ANALISA PERBANDINGAN ALGORITMA C4.5 DAN NAIVE BAYES DALAM MELAKUKAN KLASIFIKASI TEKS BERITA
Daftar Isi:
- Classification is one of the data mining techniques used to predict group membership in data instances. Text classification is a branch of classification that classifies a set of documents into automatically assigned categories. C4.5 and Naive Bayes algorithms are two algorithms that are often compared in the classification tasks because both of them have high accuracy, but generally only with the implementation of numeric datasets. In this study the C4.5 and Naive Bayes algorithms use word weighting techniques and pre-processing to finally predict the classes, and then the performace can be compared to see if they still maintain good performance or not.

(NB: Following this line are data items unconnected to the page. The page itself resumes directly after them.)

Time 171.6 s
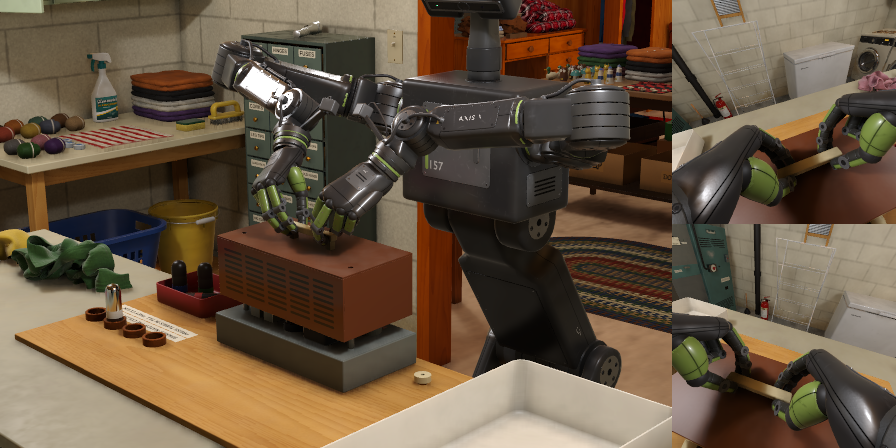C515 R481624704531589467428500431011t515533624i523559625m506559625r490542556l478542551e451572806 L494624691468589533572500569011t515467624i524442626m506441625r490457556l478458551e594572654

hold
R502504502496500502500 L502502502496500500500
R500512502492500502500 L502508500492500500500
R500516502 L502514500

The C4.5 algorithm has threshold, entropy, info, and gain values which has an important role in building a decision tree, and related to the prediction of each document, variations in the gain value, and the frequency of occurrences for each word in the dataset and the key to making tuples in decision tree. While in the Naïve Bayes Algorithm, predictions depend on the posterior value that can be obtained by multiplying all the word weights for each document and comparing them by the training set. Naive Bayes algorithm with a total of 500 training data text documents resulting a high accuracy on 97.4% and an efficient computing time of 98.45 seconds.